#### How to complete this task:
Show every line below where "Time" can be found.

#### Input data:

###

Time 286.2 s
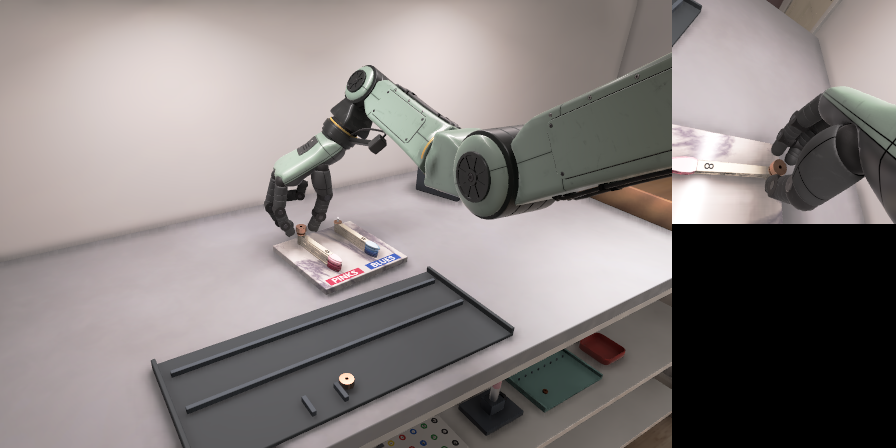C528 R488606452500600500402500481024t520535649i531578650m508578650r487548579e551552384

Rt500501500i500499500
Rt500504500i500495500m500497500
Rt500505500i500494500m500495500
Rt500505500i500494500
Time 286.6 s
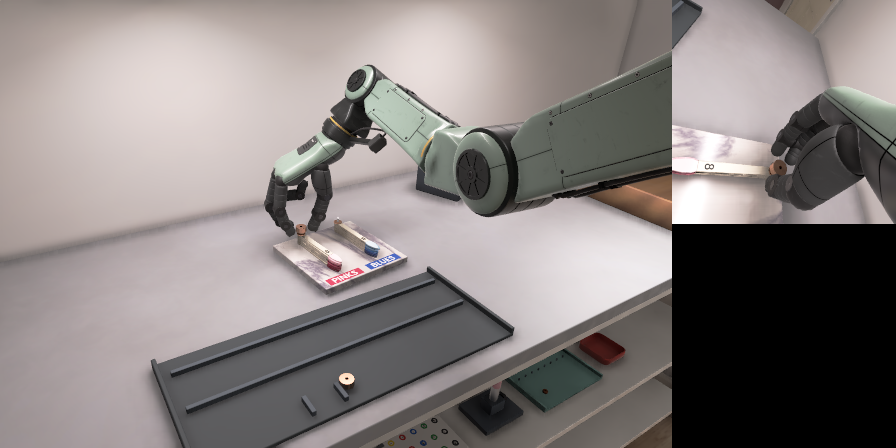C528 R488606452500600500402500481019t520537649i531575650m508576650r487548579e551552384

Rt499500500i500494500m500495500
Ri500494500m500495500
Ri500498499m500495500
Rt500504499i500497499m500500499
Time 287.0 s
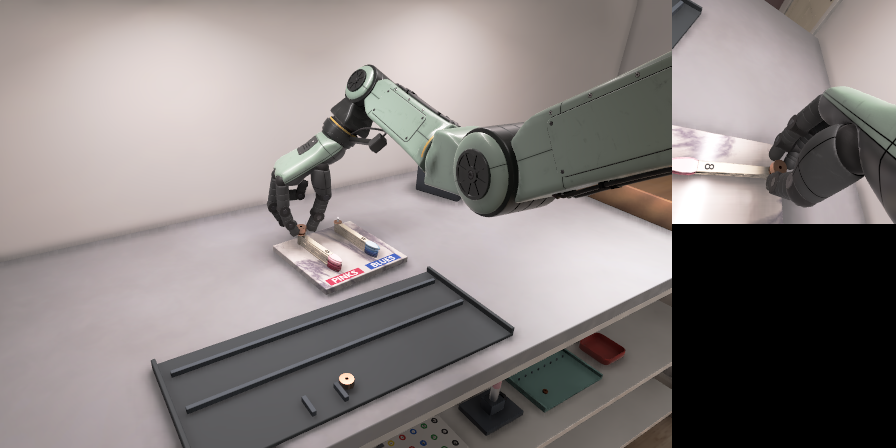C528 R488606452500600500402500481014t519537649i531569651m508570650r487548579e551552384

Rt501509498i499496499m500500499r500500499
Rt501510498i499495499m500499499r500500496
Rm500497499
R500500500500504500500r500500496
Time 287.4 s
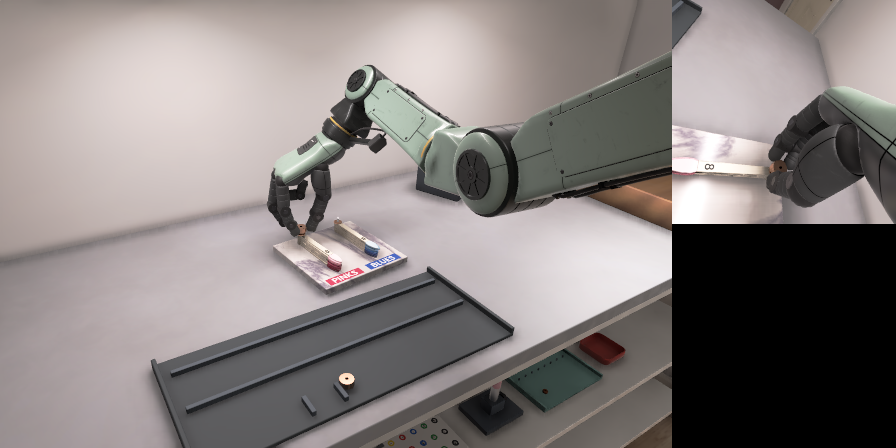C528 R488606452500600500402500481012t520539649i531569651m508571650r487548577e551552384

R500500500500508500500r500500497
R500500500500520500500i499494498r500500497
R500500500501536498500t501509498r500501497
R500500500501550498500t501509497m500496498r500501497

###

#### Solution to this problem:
Time 286.2 s
Time 286.6 s
Time 287.0 s
Time 287.4 s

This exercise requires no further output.